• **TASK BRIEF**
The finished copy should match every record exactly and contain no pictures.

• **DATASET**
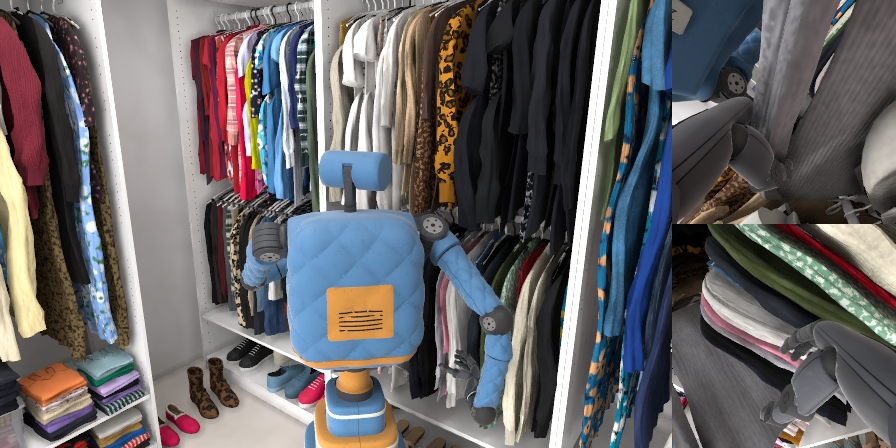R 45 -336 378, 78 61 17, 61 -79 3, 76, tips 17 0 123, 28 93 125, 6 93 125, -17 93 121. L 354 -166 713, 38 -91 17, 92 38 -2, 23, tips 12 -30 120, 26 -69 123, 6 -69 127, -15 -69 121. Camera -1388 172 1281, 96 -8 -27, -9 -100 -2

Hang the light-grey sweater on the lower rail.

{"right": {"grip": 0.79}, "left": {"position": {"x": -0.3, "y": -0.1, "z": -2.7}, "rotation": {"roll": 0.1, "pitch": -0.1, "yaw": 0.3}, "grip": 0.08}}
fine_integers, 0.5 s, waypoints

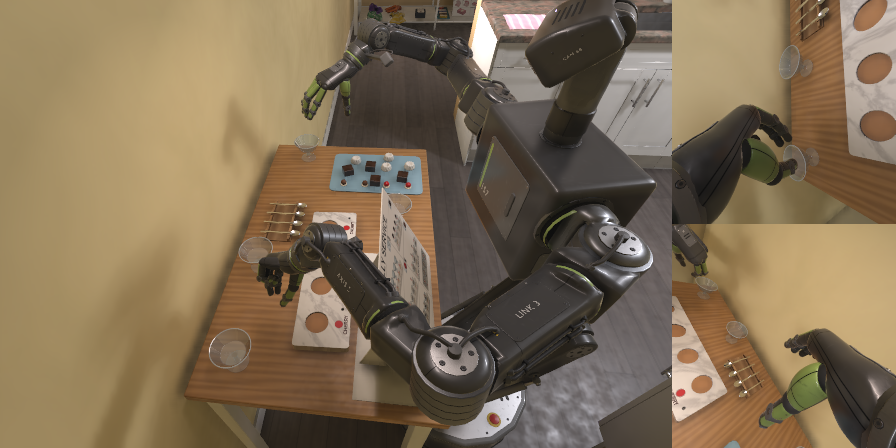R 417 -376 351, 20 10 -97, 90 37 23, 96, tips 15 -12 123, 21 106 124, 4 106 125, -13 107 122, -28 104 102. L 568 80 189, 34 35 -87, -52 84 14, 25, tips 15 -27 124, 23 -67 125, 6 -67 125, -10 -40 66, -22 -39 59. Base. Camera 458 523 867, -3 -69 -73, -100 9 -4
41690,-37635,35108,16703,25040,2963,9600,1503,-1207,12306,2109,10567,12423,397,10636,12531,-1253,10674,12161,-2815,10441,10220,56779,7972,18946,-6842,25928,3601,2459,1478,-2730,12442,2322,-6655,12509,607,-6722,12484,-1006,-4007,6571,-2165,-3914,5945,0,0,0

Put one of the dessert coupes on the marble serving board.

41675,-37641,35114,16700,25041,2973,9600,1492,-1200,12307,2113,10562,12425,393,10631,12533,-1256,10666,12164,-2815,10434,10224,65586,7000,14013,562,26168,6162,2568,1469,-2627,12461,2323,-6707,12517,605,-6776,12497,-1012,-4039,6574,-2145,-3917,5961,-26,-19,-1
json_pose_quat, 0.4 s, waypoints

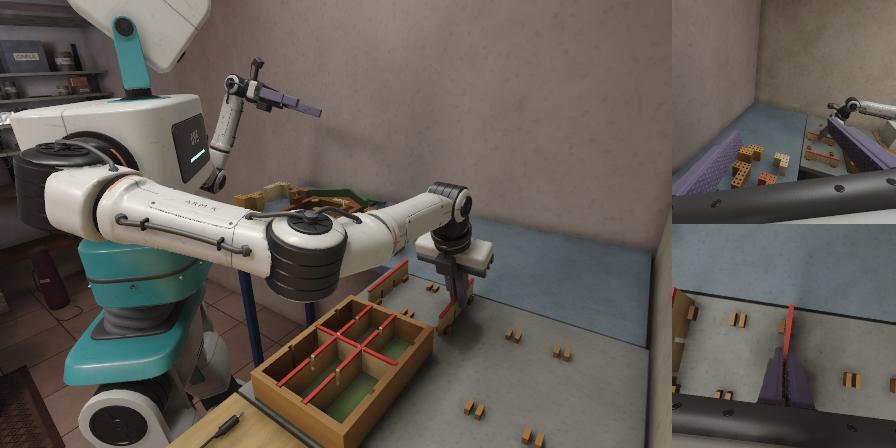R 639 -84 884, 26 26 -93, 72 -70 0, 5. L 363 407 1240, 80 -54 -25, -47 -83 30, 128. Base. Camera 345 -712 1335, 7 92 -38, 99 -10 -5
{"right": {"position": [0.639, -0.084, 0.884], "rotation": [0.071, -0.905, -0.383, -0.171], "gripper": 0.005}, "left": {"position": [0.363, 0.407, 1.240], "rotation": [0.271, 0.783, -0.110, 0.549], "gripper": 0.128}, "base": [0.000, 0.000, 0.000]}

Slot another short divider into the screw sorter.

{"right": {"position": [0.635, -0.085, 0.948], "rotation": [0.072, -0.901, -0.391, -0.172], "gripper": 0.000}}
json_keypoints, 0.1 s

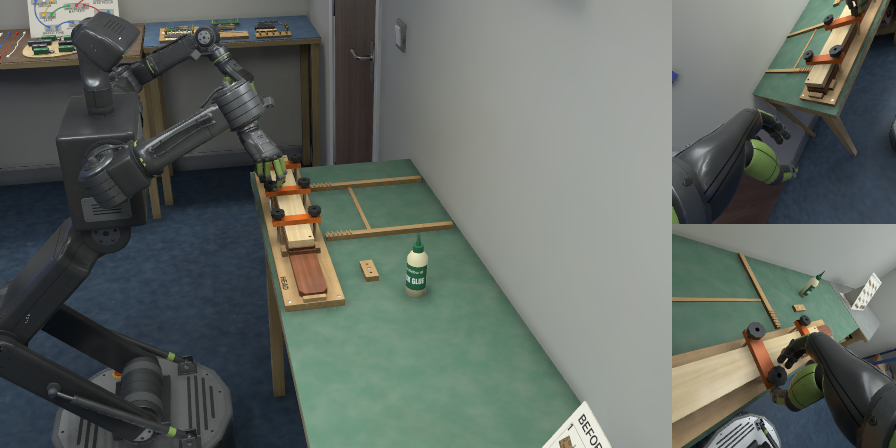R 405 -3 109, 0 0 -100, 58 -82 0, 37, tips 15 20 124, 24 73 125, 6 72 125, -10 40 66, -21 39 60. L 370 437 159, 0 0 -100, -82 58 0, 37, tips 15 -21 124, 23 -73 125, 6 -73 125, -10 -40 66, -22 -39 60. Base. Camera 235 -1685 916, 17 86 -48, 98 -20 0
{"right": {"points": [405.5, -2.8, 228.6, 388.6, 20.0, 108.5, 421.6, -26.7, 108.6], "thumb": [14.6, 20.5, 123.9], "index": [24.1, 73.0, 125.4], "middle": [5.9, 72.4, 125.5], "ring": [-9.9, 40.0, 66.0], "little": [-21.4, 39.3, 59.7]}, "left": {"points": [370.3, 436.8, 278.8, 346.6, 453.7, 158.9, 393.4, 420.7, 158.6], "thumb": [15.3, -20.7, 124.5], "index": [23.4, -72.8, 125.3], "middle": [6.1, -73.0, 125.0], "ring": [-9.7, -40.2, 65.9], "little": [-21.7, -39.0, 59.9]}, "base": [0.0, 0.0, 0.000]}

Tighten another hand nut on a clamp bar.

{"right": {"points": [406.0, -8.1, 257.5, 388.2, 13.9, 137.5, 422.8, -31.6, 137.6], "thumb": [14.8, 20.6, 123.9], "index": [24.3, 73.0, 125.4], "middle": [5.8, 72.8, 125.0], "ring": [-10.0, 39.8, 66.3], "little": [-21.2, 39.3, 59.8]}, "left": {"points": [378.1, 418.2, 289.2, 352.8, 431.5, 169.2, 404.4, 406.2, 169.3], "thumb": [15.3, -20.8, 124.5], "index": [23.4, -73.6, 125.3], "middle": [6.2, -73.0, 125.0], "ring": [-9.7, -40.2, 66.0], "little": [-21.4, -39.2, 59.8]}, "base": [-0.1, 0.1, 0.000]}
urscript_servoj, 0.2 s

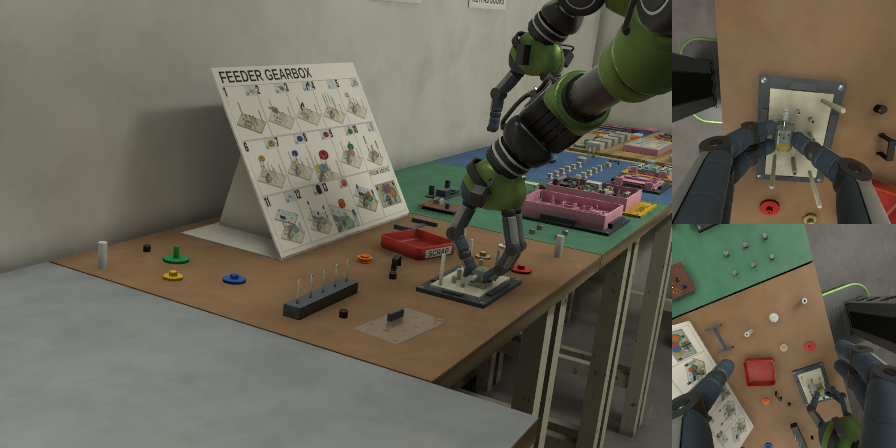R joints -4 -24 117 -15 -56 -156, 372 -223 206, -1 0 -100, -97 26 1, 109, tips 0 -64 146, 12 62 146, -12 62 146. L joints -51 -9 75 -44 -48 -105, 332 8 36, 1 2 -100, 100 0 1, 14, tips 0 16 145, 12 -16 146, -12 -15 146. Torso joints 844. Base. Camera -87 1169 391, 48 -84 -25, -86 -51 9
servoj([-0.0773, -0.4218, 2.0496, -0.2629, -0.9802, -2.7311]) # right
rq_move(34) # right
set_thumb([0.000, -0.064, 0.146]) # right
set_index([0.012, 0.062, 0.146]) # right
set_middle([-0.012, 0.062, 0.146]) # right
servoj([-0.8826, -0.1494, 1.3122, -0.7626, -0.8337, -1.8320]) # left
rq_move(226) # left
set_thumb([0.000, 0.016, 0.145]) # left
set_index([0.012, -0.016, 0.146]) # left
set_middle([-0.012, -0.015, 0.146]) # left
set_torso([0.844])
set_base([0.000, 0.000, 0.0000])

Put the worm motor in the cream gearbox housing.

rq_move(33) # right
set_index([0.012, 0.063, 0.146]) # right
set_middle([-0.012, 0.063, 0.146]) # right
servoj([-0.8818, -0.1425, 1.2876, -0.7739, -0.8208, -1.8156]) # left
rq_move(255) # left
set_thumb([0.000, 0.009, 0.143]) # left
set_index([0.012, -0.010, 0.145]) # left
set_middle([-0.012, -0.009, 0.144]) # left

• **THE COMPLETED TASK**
R 45 -336 378, 78 61 17, 61 -79 3, 76, tips 17 0 123, 28 93 125, 6 93 125, -17 93 121. L 354 -166 713, 38 -91 17, 92 38 -2, 23, tips 12 -30 120, 26 -69 123, 6 -69 127, -15 -69 121. Camera -1388 172 1281, 96 -8 -27, -9 -100 -2

Hang the light-grey sweater on the lower rail.

{"right": {"grip": 0.79}, "left": {"position": {"x": -0.3, "y": -0.1, "z": -2.7}, "rotation": {"roll": 0.1, "pitch": -0.1, "yaw": 0.3}, "grip": 0.08}}
fine_integers, 0.5 s, waypoints

R 417 -376 351, 20 10 -97, 90 37 23, 96, tips 15 -12 123, 21 106 124, 4 106 125, -13 107 122, -28 104 102. L 568 80 189, 34 35 -87, -52 84 14, 25, tips 15 -27 124, 23 -67 125, 6 -67 125, -10 -40 66, -22 -39 59. Base. Camera 458 523 867, -3 -69 -73, -100 9 -4
41690,-37635,35108,16703,25040,2963,9600,1503,-1207,12306,2109,10567,12423,397,10636,12531,-1253,10674,12161,-2815,10441,10220,56779,7972,18946,-6842,25928,3601,2459,1478,-2730,12442,2322,-6655,12509,607,-6722,12484,-1006,-4007,6571,-2165,-3914,5945,0,0,0

Put one of the dessert coupes on the marble serving board.

41675,-37641,35114,16700,25041,2973,9600,1492,-1200,12307,2113,10562,12425,393,10631,12533,-1256,10666,12164,-2815,10434,10224,65586,7000,14013,562,26168,6162,2568,1469,-2627,12461,2323,-6707,12517,605,-6776,12497,-1012,-4039,6574,-2145,-3917,5961,-26,-19,-1
json_pose_quat, 0.4 s, waypoints

R 639 -84 884, 26 26 -93, 72 -70 0, 5. L 363 407 1240, 80 -54 -25, -47 -83 30, 128. Base. Camera 345 -712 1335, 7 92 -38, 99 -10 -5
{"right": {"position": [0.639, -0.084, 0.884], "rotation": [0.071, -0.905, -0.383, -0.171], "gripper": 0.005}, "left": {"position": [0.363, 0.407, 1.240], "rotation": [0.271, 0.783, -0.110, 0.549], "gripper": 0.128}, "base": [0.000, 0.000, 0.000]}

Slot another short divider into the screw sorter.

{"right": {"position": [0.635, -0.085, 0.948], "rotation": [0.072, -0.901, -0.391, -0.172], "gripper": 0.000}}
json_keypoints, 0.1 s

R 405 -3 109, 0 0 -100, 58 -82 0, 37, tips 15 20 124, 24 73 125, 6 72 125, -10 40 66, -21 39 60. L 370 437 159, 0 0 -100, -82 58 0, 37, tips 15 -21 124, 23 -73 125, 6 -73 125, -10 -40 66, -22 -39 60. Base. Camera 235 -1685 916, 17 86 -48, 98 -20 0
{"right": {"points": [405.5, -2.8, 228.6, 388.6, 20.0, 108.5, 421.6, -26.7, 108.6], "thumb": [14.6, 20.5, 123.9], "index": [24.1, 73.0, 125.4], "middle": [5.9, 72.4, 125.5], "ring": [-9.9, 40.0, 66.0], "little": [-21.4, 39.3, 59.7]}, "left": {"points": [370.3, 436.8, 278.8, 346.6, 453.7, 158.9, 393.4, 420.7, 158.6], "thumb": [15.3, -20.7, 124.5], "index": [23.4, -72.8, 125.3], "middle": [6.1, -73.0, 125.0], "ring": [-9.7, -40.2, 65.9], "little": [-21.7, -39.0, 59.9]}, "base": [0.0, 0.0, 0.000]}

Tighten another hand nut on a clamp bar.

{"right": {"points": [406.0, -8.1, 257.5, 388.2, 13.9, 137.5, 422.8, -31.6, 137.6], "thumb": [14.8, 20.6, 123.9], "index": [24.3, 73.0, 125.4], "middle": [5.8, 72.8, 125.0], "ring": [-10.0, 39.8, 66.3], "little": [-21.2, 39.3, 59.8]}, "left": {"points": [378.1, 418.2, 289.2, 352.8, 431.5, 169.2, 404.4, 406.2, 169.3], "thumb": [15.3, -20.8, 124.5], "index": [23.4, -73.6, 125.3], "middle": [6.2, -73.0, 125.0], "ring": [-9.7, -40.2, 66.0], "little": [-21.4, -39.2, 59.8]}, "base": [-0.1, 0.1, 0.000]}
urscript_servoj, 0.2 s

R joints -4 -24 117 -15 -56 -156, 372 -223 206, -1 0 -100, -97 26 1, 109, tips 0 -64 146, 12 62 146, -12 62 146. L joints -51 -9 75 -44 -48 -105, 332 8 36, 1 2 -100, 100 0 1, 14, tips 0 16 145, 12 -16 146, -12 -15 146. Torso joints 844. Base. Camera -87 1169 391, 48 -84 -25, -86 -51 9
servoj([-0.0773, -0.4218, 2.0496, -0.2629, -0.9802, -2.7311]) # right
rq_move(34) # right
set_thumb([0.000, -0.064, 0.146]) # right
set_index([0.012, 0.062, 0.146]) # right
set_middle([-0.012, 0.062, 0.146]) # right
servoj([-0.8826, -0.1494, 1.3122, -0.7626, -0.8337, -1.8320]) # left
rq_move(226) # left
set_thumb([0.000, 0.016, 0.145]) # left
set_index([0.012, -0.016, 0.146]) # left
set_middle([-0.012, -0.015, 0.146]) # left
set_torso([0.844])
set_base([0.000, 0.000, 0.0000])

Put the worm motor in the cream gearbox housing.

rq_move(33) # right
set_index([0.012, 0.063, 0.146]) # right
set_middle([-0.012, 0.063, 0.146]) # right
servoj([-0.8818, -0.1425, 1.2876, -0.7739, -0.8208, -1.8156]) # left
rq_move(255) # left
set_thumb([0.000, 0.009, 0.143]) # left
set_index([0.012, -0.010, 0.145]) # left
set_middle([-0.012, -0.009, 0.144]) # left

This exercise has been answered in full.